Many former teammates and coaches said that the new stories about Thomas, who did not respond to ESPN’s various attempts to contact him, do not correspond to the person they know: a quiet but loyal individual who does not trust others easily , but worries deeply as the walls are broken, with a rare focus of football that some mistake for ice.

That last part complicated Thomas’s status in several locker rooms. His relentless pursuit of greatness could create an abyss that many former teammates did not want to discuss officially out of respect for Thomas’s career.

As an old Seahawk said, Thomas was “very much like Kobe” in his competitive drive. Kobe Bryant has evolved and was loved when he retired in 2016. Is Thomas going to say goodbye or has the game already said that for him?


Faith and Family in Orange, Texas

Almost everything a young Thomas did seemed orderly.

His interest in music became not just a hobby, but a container for the entire church body, playing drums and organ in the Sunday worship band in Orange, Texas.

A quiet boy with a matching tie and waistcoat helped lift the Sixth Street Community Church congregation out of their seats. Sixth Street, located on the east side of Orange – which the church’s Facebook page calls “devil’s territory” because of crime and drugs in the area – spread joy in a brown brick building. Thomas’s grandfather, Earl V. Thomas Sr., was the founding pastor, and Uncle Anthony D. Thomas took over.

Raymond Richard, Thomas’ teammate at Orange-Stark, said the boys went to church three nights a week, in addition to weekends. The services were “filled with the Holy Spirit – screams and spirits moving,” he said, and although Thomas was not the cheerful type, he prided himself on helping others to celebrate God through music.

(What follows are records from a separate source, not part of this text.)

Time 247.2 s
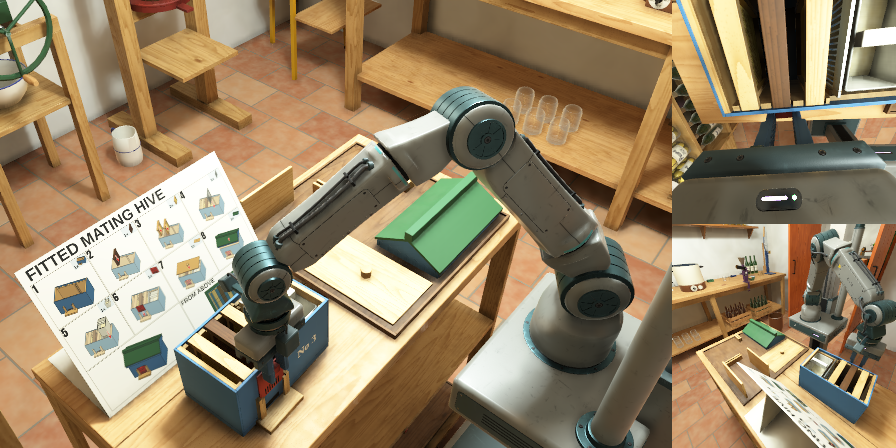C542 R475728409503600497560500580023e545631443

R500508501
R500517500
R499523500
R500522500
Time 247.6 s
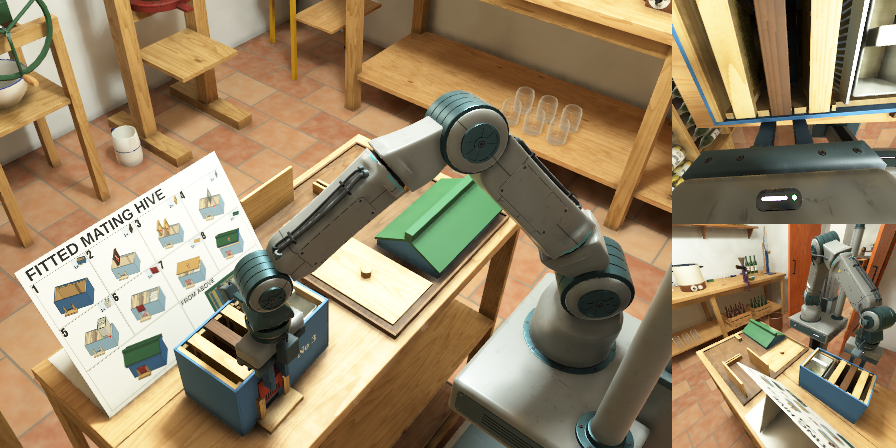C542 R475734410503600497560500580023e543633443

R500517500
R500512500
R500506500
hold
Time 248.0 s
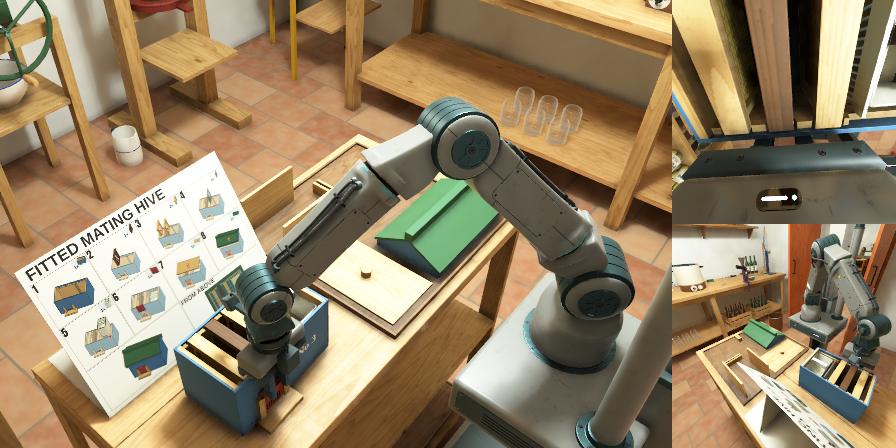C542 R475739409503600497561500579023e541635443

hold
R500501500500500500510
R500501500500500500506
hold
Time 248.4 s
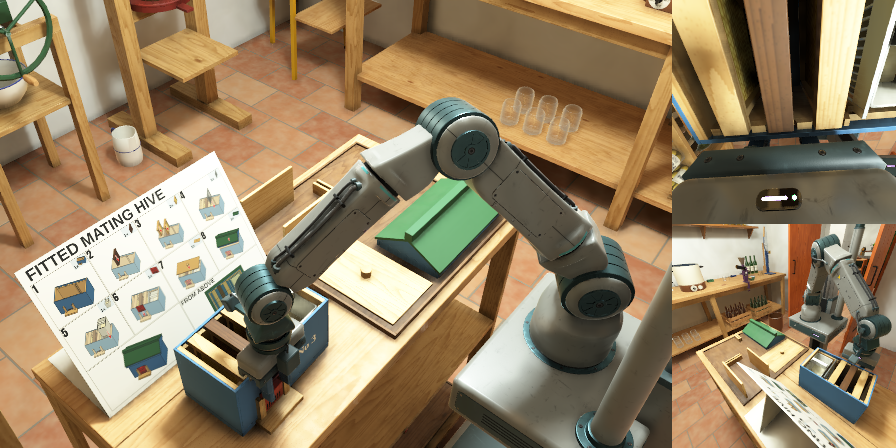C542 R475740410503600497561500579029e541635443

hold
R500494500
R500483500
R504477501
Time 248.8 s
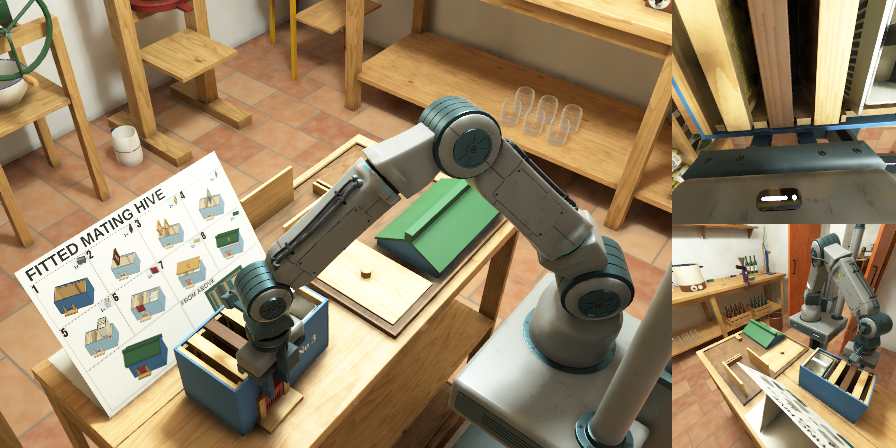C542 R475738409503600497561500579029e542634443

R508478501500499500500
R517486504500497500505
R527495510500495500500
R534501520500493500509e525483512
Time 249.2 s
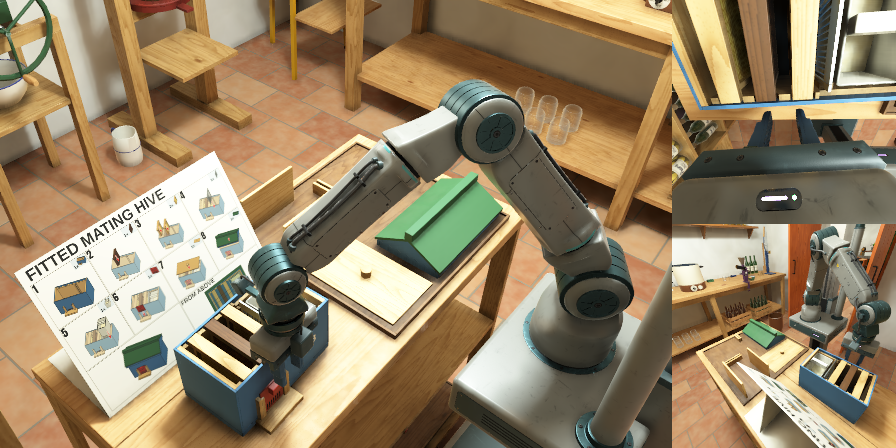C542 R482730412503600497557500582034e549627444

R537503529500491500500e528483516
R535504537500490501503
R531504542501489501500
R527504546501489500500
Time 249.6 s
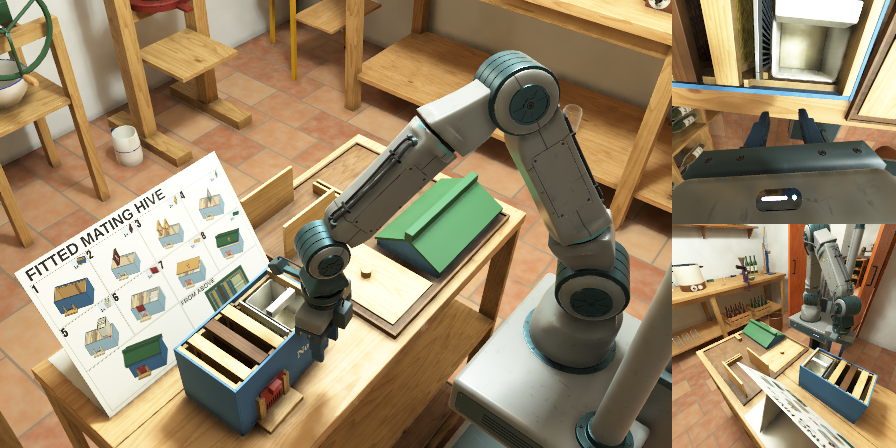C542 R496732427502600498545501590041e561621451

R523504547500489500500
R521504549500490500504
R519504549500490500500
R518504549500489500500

“He knew how to play all the instruments. He was just gifted like that,” said Richard. “I think he learned to play by staying close.”

Having grown up in Orange – nicknamed “Fruit City”, located on the border of Texas and Louisiana with a population of about 11,000 – Thomas cut grass with his father on weekends. Locals knew Thomas as Debbie Thomas’ “miracle baby” because doctors told her, a cancer survivor, that she couldn’t have children. Instead, “God has blessed you with a millionaire,” said Richard.

Thomas has arguably become Orange’s best player since former Dallas Cowboy All-Pro cornerback Kevin Smith in the 1980s. Thomas was a hybrid cornerback-running back who hated to leave the field. No test, in the field or standardized, would prevent its rise.

High school teammate Depauldrick Garrett remembers Thomas struggling with his SAT scores to qualify for the University of Texas. Before his last qualifying attempt, Thomas told him on the spot: “If I pass that score, I will go to the league.”

“His level of focus was just different,” said Garrett. “He wanted to make a name for Orange and learned the value of hard work with his family.”